Middle ear infections are extremely common in children but happen in adults too. Many resolve on their own within a few days. If symptoms are mild, your doctor may recommend a “watch and wait” approach before prescribing antibiotics, since the body can often clear the infection without them.
Skin Conditions That Affect the Ear
Not all inner ear redness comes from infection. Seborrheic dermatitis and psoriasis can both flare inside the ear canal, causing redness, itching, a clear discharge, and peeling or cracking skin. If you already deal with flaky skin on your scalp, eyebrows, or around your nose, there’s a good chance the same condition is behind the redness in your ear.
Contact dermatitis is another possibility, especially if you wear hearing aids, earbuds, or earrings frequently. About 27% of hearing aid users who develop ear canal irritation turn out to have an allergy to materials in the earmold itself, particularly a compound used in acrylic plastics. If your ear redness appeared after you started using a new device or product that sits in or near the canal, an allergic reaction is worth considering.
The main clue that separates a skin condition from an infection: skin conditions produce itching and flaking as the primary symptoms, while bacterial infections lead with pain.
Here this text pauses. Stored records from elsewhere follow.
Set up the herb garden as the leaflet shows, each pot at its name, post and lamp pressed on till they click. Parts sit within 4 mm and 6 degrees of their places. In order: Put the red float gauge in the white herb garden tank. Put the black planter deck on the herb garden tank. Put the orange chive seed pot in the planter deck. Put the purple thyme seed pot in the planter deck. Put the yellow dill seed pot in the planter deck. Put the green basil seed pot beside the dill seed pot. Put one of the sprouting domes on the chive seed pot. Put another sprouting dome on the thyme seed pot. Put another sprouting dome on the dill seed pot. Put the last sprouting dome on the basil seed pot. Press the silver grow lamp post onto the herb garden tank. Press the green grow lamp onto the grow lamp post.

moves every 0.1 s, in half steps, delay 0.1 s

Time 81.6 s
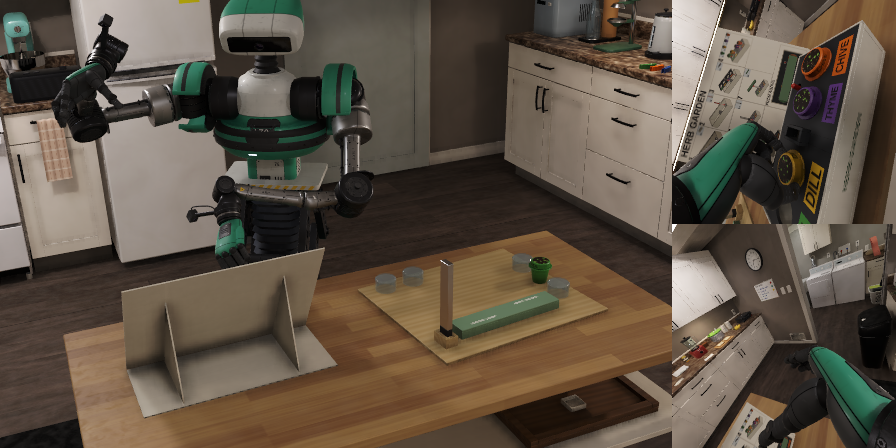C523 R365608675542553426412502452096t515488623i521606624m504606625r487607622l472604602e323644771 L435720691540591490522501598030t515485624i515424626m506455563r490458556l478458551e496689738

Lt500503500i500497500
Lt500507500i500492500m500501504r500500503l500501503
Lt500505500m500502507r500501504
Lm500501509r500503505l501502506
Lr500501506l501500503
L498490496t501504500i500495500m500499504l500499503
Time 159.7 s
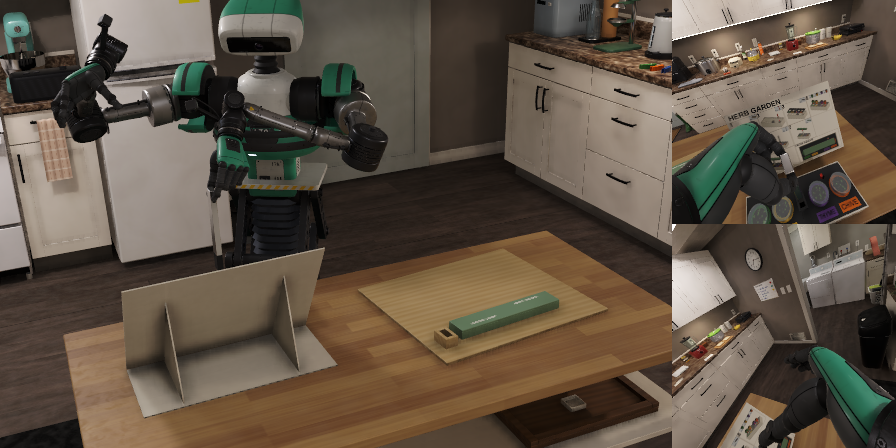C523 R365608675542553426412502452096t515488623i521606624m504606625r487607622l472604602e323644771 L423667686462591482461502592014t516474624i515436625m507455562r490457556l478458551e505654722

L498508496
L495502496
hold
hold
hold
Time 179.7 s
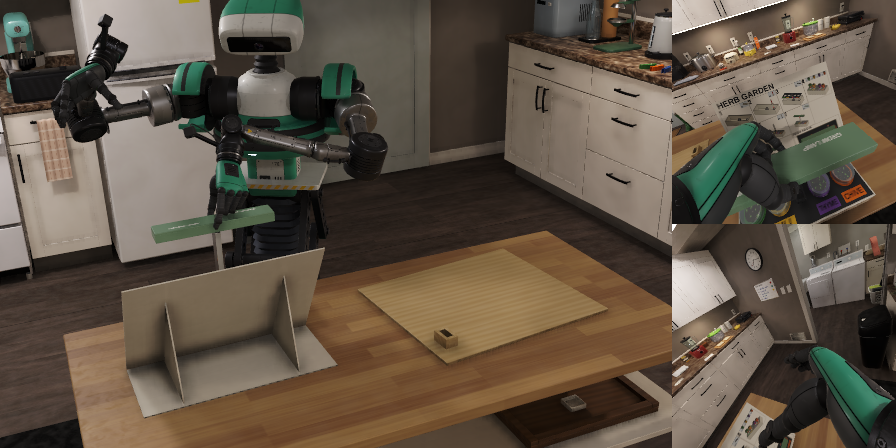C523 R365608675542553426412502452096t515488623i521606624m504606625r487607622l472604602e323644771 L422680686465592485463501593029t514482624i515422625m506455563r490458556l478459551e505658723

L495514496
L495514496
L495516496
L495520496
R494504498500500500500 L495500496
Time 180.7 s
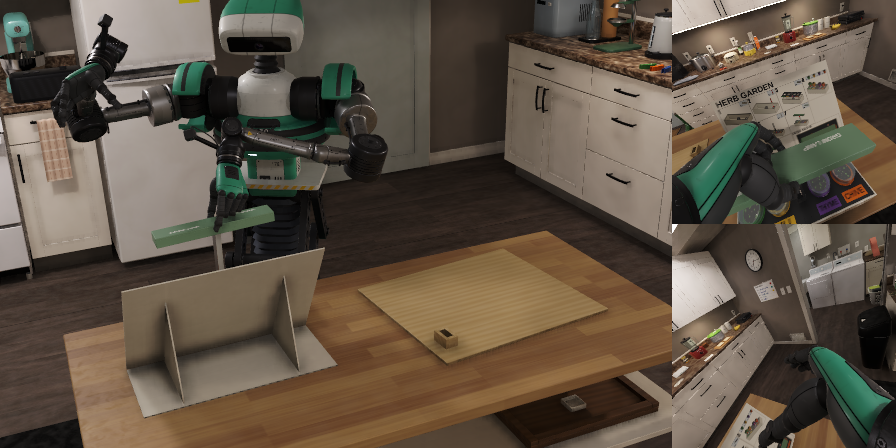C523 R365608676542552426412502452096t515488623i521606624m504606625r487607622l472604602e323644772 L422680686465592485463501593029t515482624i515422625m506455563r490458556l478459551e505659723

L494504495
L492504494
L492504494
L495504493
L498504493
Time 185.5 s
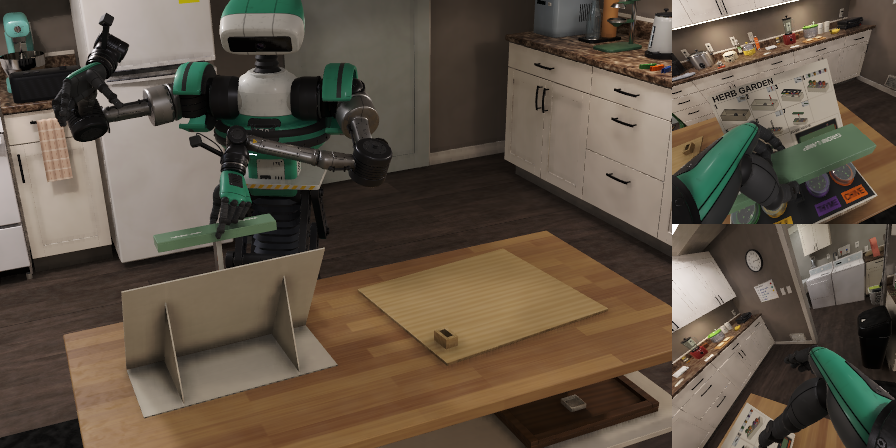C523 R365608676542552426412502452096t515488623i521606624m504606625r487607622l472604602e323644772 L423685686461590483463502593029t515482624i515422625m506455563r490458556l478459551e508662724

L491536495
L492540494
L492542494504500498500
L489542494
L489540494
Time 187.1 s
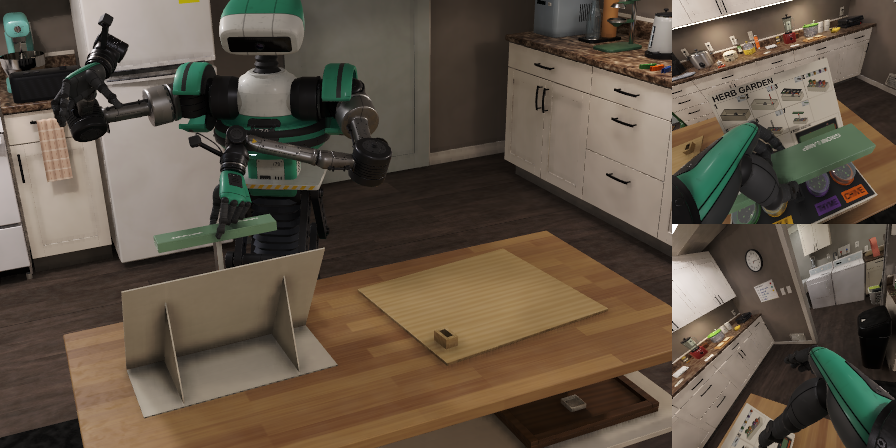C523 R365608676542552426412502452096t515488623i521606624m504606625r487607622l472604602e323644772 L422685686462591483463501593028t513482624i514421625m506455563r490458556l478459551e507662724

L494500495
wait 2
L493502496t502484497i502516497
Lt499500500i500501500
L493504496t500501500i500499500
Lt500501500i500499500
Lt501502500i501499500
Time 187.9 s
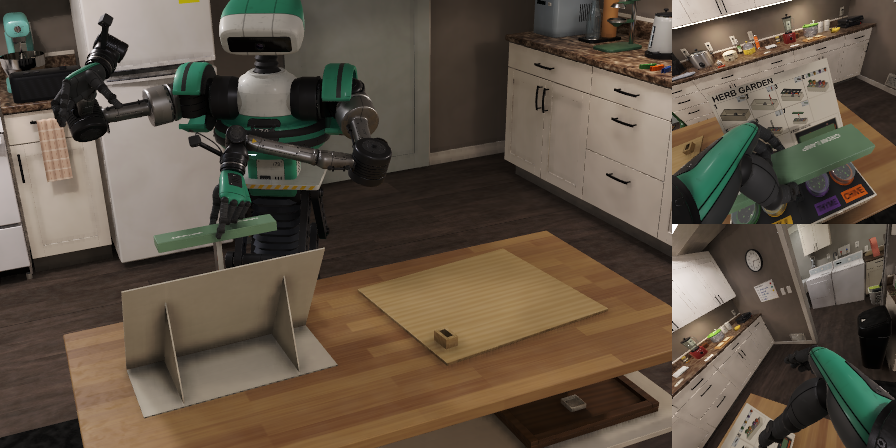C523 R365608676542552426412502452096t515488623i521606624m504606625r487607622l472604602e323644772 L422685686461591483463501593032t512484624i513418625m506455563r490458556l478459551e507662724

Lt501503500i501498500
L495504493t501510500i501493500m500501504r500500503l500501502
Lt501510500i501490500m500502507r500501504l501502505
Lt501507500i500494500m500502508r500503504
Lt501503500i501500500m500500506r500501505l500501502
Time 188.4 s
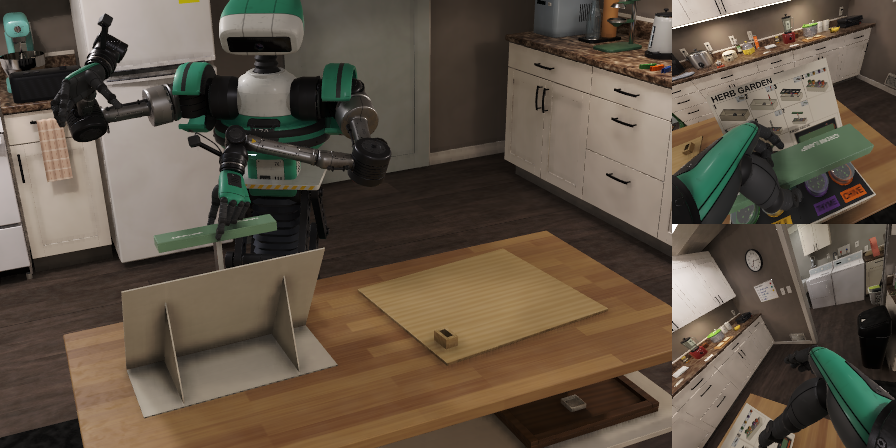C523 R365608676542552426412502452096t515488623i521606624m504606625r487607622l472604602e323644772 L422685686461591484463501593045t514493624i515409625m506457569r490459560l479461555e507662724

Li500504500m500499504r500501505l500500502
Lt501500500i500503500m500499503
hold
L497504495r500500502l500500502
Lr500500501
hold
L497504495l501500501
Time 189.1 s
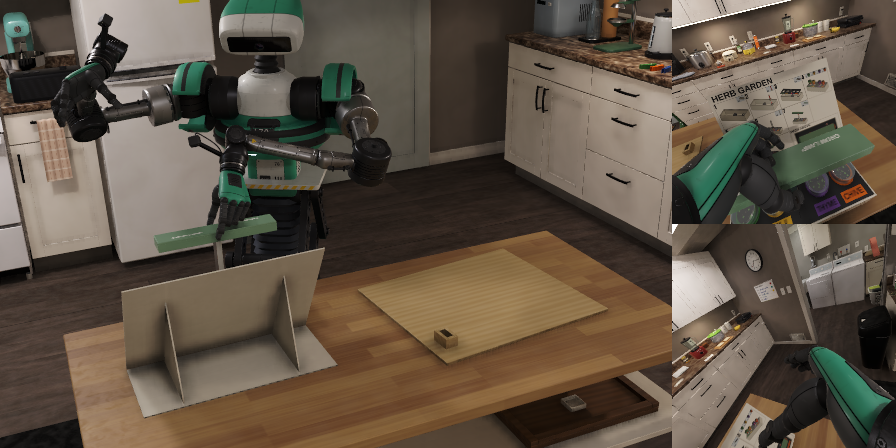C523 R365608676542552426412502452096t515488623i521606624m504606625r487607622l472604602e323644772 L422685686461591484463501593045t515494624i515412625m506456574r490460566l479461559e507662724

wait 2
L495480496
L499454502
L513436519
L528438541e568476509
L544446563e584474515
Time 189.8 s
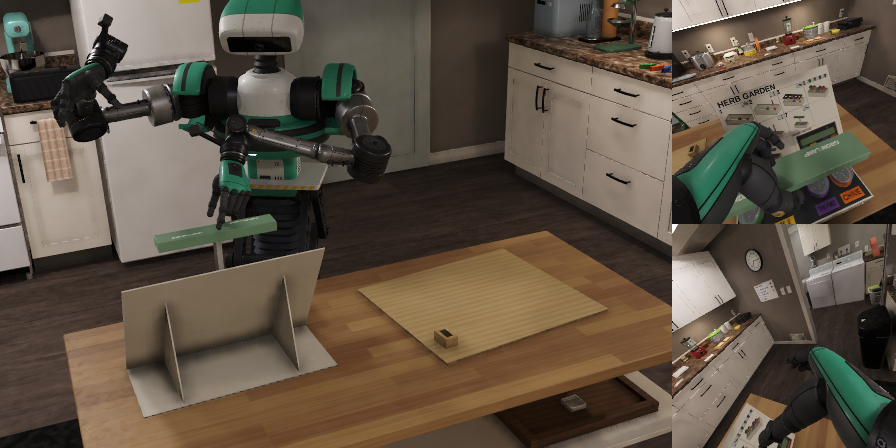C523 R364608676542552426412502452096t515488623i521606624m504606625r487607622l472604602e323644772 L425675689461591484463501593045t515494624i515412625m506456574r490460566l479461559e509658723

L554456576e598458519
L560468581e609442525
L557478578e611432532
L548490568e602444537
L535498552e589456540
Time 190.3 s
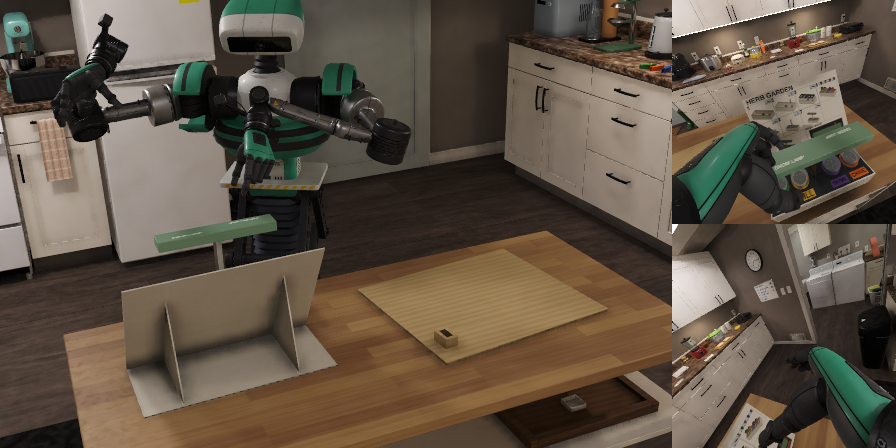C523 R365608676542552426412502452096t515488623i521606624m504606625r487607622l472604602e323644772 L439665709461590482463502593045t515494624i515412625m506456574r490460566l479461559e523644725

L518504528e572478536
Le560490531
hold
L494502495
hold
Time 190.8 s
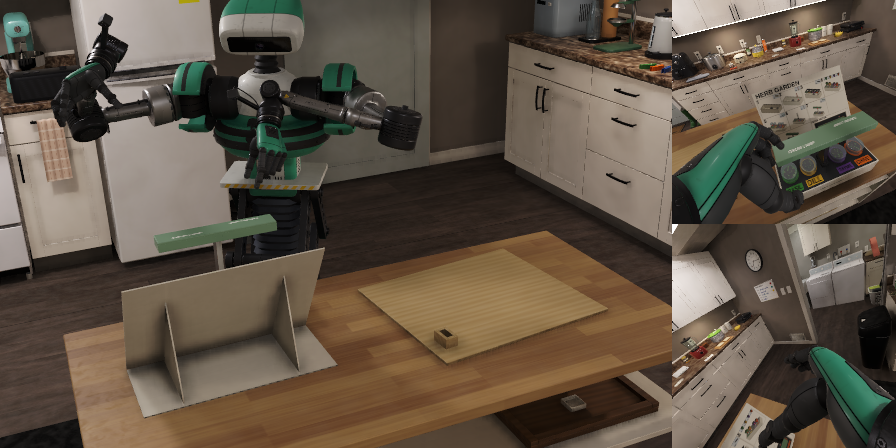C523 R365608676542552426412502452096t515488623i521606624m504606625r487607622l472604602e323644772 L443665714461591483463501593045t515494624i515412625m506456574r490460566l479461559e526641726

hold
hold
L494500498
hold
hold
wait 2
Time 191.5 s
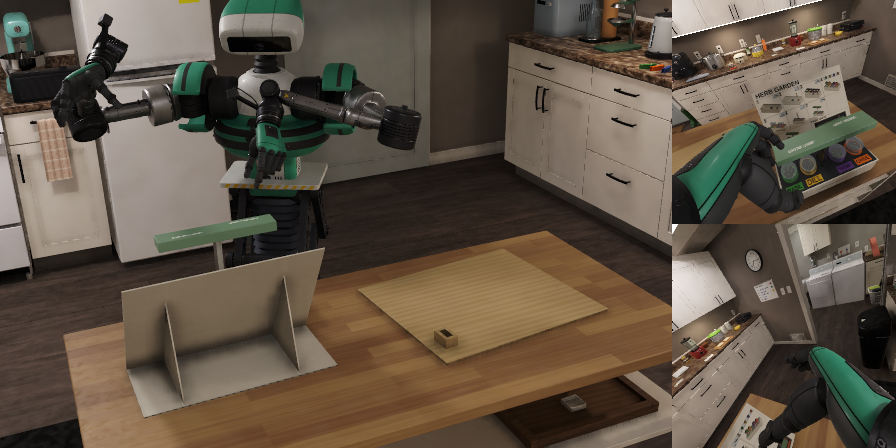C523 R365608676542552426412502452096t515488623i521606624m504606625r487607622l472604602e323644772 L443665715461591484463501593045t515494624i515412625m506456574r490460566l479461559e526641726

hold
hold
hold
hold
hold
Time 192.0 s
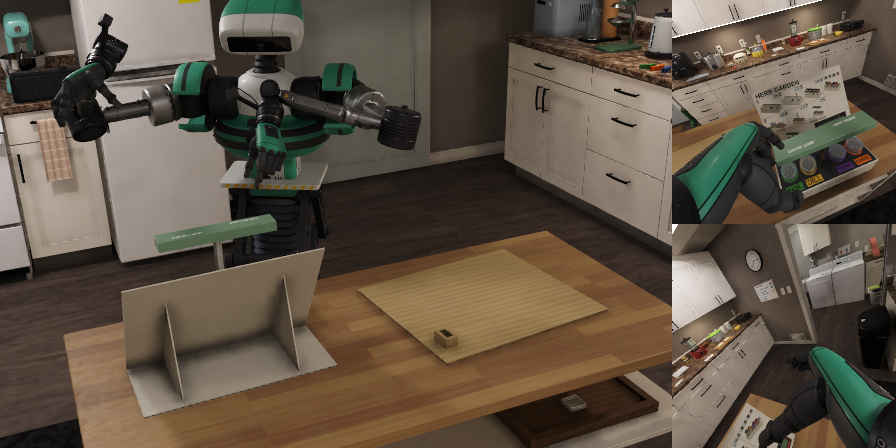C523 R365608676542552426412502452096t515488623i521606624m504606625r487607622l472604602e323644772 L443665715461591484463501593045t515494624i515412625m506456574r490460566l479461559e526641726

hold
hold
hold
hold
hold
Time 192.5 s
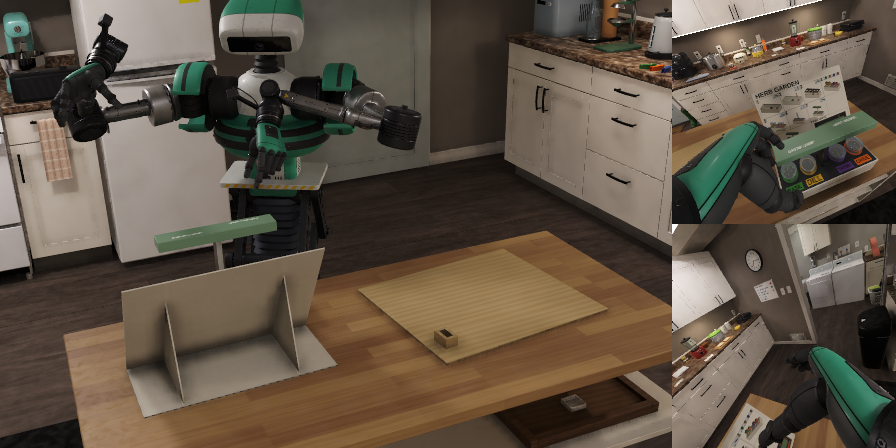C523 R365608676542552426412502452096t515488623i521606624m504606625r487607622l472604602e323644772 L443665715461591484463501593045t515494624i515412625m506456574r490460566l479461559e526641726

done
Minor Trauma From Cleaning
Sticking a cotton swab, fingernail, or any object into the ear canal can scratch the delicate lining inside, leaving it red and sore. These minor cuts and abrasions often heal on their own, but they also create an opening for bacteria, which is one reason cotton swab use is a leading contributor to outer ear infections. If you notice redness and mild pain after cleaning your ears, the irritation itself may not be serious, but watch for increasing pain, swelling, or discharge over the next day or two, which would suggest an infection has taken hold.
A more serious form of trauma can rupture the eardrum, causing sudden sharp pain, possible bleeding, hearing loss, and ringing. This is less common from casual cleaning but can happen if a swab is pushed too deep.
What to Do at Home
If your symptoms are mild (some redness, minor discomfort, no fever), home care can help for the first two to three days. Alternating a warm compress and a cold compress against the outer ear every 30 minutes can relax the muscles around the canal and reduce inflammation. Over-the-counter pain relievers like ibuprofen or acetaminophen can take the edge off.
Keep the ear dry. Avoid submerging your head in water, and gently dry the outer ear after showering. Don’t insert anything into the canal, including cotton swabs or homemade drops, since this can worsen irritation or push debris deeper.
If symptoms haven’t improved after two to three days, or if you’re dealing with significant pain, discharge, fever, or hearing changes, it’s time for a professional evaluation. Prescription ear drops are the standard treatment for outer ear infections, and middle ear infections sometimes need oral antibiotics.
Signs of a Serious Complication
Redness inside the ear combined with redness, swelling, or tenderness behind the ear is a warning sign of mastoiditis, an infection that has spread from the middle ear into the bone behind it. Other red flags include a high fever, the ear appearing to stick out more than usual, headache, hearing loss, and significant fatigue or irritability (especially in children). Mastoiditis can lead to permanent hearing loss or more dangerous complications like meningitis if it isn’t treated quickly, so these symptoms warrant urgent medical attention rather than a wait-and-see approach.